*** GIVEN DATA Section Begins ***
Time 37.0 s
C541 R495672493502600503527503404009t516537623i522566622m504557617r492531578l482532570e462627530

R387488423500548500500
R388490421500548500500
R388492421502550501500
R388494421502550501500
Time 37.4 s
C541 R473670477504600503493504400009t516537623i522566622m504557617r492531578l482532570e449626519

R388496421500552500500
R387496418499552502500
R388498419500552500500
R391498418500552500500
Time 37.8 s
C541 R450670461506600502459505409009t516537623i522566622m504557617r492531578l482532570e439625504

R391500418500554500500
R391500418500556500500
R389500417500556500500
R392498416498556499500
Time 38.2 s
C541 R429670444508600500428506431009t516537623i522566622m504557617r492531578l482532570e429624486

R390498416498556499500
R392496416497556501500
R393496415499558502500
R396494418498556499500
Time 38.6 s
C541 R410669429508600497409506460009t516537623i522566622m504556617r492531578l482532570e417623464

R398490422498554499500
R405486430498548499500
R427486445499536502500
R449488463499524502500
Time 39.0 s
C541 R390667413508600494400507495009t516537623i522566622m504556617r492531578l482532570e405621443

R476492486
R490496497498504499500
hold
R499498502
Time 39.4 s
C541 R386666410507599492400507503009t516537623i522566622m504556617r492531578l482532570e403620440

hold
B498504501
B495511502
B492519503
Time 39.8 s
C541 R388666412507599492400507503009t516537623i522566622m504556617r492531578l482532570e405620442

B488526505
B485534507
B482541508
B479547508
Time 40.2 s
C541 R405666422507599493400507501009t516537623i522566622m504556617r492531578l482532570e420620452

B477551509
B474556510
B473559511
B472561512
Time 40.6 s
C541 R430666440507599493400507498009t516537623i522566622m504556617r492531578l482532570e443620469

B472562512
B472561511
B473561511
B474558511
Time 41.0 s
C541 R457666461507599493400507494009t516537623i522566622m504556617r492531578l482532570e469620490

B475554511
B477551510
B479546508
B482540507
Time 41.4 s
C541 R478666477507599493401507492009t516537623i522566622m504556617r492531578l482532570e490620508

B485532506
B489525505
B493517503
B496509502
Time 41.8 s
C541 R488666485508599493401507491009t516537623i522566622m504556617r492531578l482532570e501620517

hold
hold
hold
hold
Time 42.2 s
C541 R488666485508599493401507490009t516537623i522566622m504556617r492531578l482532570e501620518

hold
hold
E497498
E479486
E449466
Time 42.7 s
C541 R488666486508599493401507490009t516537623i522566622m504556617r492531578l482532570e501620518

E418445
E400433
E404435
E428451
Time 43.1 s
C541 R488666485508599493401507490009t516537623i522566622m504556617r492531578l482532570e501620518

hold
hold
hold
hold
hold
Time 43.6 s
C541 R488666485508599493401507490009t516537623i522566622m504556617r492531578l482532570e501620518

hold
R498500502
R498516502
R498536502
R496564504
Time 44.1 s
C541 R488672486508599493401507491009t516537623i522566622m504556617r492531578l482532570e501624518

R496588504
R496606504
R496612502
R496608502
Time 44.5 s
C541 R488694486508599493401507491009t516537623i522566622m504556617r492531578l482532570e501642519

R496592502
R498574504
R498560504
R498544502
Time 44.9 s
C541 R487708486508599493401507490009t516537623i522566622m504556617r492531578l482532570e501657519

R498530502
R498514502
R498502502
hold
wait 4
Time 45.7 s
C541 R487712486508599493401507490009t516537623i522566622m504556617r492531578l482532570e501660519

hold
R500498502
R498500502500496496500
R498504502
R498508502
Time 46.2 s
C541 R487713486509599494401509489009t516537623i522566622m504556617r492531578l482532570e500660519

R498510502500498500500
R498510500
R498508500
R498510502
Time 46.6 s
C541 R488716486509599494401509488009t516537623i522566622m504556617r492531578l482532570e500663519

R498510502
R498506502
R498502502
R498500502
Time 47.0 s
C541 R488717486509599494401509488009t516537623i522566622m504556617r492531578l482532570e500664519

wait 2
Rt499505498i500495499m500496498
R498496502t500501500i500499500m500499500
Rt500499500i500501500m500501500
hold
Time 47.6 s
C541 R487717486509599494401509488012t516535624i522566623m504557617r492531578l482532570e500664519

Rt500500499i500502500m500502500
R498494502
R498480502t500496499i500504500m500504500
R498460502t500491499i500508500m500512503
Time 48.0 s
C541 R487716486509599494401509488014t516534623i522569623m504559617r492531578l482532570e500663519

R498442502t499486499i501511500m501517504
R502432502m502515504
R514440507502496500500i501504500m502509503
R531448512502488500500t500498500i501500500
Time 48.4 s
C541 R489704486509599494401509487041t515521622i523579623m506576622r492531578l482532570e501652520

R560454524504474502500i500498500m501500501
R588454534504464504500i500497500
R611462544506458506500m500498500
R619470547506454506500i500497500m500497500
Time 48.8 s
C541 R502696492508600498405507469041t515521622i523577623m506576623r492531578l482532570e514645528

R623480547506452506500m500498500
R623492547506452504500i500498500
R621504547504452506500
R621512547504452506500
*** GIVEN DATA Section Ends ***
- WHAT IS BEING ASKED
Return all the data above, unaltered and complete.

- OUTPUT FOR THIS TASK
Time 37.0 s
C541 R495672493502600503527503404009t516537623i522566622m504557617r492531578l482532570e462627530

R387488423500548500500
R388490421500548500500
R388492421502550501500
R388494421502550501500
Time 37.4 s
C541 R473670477504600503493504400009t516537623i522566622m504557617r492531578l482532570e449626519

R388496421500552500500
R387496418499552502500
R388498419500552500500
R391498418500552500500
Time 37.8 s
C541 R450670461506600502459505409009t516537623i522566622m504557617r492531578l482532570e439625504

R391500418500554500500
R391500418500556500500
R389500417500556500500
R392498416498556499500
Time 38.2 s
C541 R429670444508600500428506431009t516537623i522566622m504557617r492531578l482532570e429624486

R390498416498556499500
R392496416497556501500
R393496415499558502500
R396494418498556499500
Time 38.6 s
C541 R410669429508600497409506460009t516537623i522566622m504556617r492531578l482532570e417623464

R398490422498554499500
R405486430498548499500
R427486445499536502500
R449488463499524502500
Time 39.0 s
C541 R390667413508600494400507495009t516537623i522566622m504556617r492531578l482532570e405621443

R476492486
R490496497498504499500
hold
R499498502
Time 39.4 s
C541 R386666410507599492400507503009t516537623i522566622m504556617r492531578l482532570e403620440

hold
B498504501
B495511502
B492519503
Time 39.8 s
C541 R388666412507599492400507503009t516537623i522566622m504556617r492531578l482532570e405620442

B488526505
B485534507
B482541508
B479547508
Time 40.2 s
C541 R405666422507599493400507501009t516537623i522566622m504556617r492531578l482532570e420620452

B477551509
B474556510
B473559511
B472561512
Time 40.6 s
C541 R430666440507599493400507498009t516537623i522566622m504556617r492531578l482532570e443620469

B472562512
B472561511
B473561511
B474558511
Time 41.0 s
C541 R457666461507599493400507494009t516537623i522566622m504556617r492531578l482532570e469620490

B475554511
B477551510
B479546508
B482540507
Time 41.4 s
C541 R478666477507599493401507492009t516537623i522566622m504556617r492531578l482532570e490620508

B485532506
B489525505
B493517503
B496509502
Time 41.8 s
C541 R488666485508599493401507491009t516537623i522566622m504556617r492531578l482532570e501620517

hold
hold
hold
hold
Time 42.2 s
C541 R488666485508599493401507490009t516537623i522566622m504556617r492531578l482532570e501620518

hold
hold
E497498
E479486
E449466
Time 42.7 s
C541 R488666486508599493401507490009t516537623i522566622m504556617r492531578l482532570e501620518

E418445
E400433
E404435
E428451
Time 43.1 s
C541 R488666485508599493401507490009t516537623i522566622m504556617r492531578l482532570e501620518

hold
hold
hold
hold
hold
Time 43.6 s
C541 R488666485508599493401507490009t516537623i522566622m504556617r492531578l482532570e501620518

hold
R498500502
R498516502
R498536502
R496564504
Time 44.1 s
C541 R488672486508599493401507491009t516537623i522566622m504556617r492531578l482532570e501624518

R496588504
R496606504
R496612502
R496608502
Time 44.5 s
C541 R488694486508599493401507491009t516537623i522566622m504556617r492531578l482532570e501642519

R496592502
R498574504
R498560504
R498544502
Time 44.9 s
C541 R487708486508599493401507490009t516537623i522566622m504556617r492531578l482532570e501657519

R498530502
R498514502
R498502502
hold
wait 4
Time 45.7 s
C541 R487712486508599493401507490009t516537623i522566622m504556617r492531578l482532570e501660519

hold
R500498502
R498500502500496496500
R498504502
R498508502
Time 46.2 s
C541 R487713486509599494401509489009t516537623i522566622m504556617r492531578l482532570e500660519

R498510502500498500500
R498510500
R498508500
R498510502
Time 46.6 s
C541 R488716486509599494401509488009t516537623i522566622m504556617r492531578l482532570e500663519

R498510502
R498506502
R498502502
R498500502
Time 47.0 s
C541 R488717486509599494401509488009t516537623i522566622m504556617r492531578l482532570e500664519

wait 2
Rt499505498i500495499m500496498
R498496502t500501500i500499500m500499500
Rt500499500i500501500m500501500
hold
Time 47.6 s
C541 R487717486509599494401509488012t516535624i522566623m504557617r492531578l482532570e500664519

Rt500500499i500502500m500502500
R498494502
R498480502t500496499i500504500m500504500
R498460502t500491499i500508500m500512503
Time 48.0 s
C541 R487716486509599494401509488014t516534623i522569623m504559617r492531578l482532570e500663519

R498442502t499486499i501511500m501517504
R502432502m502515504
R514440507502496500500i501504500m502509503
R531448512502488500500t500498500i501500500
Time 48.4 s
C541 R489704486509599494401509487041t515521622i523579623m506576622r492531578l482532570e501652520

R560454524504474502500i500498500m501500501
R588454534504464504500i500497500
R611462544506458506500m500498500
R619470547506454506500i500497500m500497500
Time 48.8 s
C541 R502696492508600498405507469041t515521622i523577623m506576623r492531578l482532570e514645528

R623480547506452506500m500498500
R623492547506452504500i500498500
R621504547504452506500
R621512547504452506500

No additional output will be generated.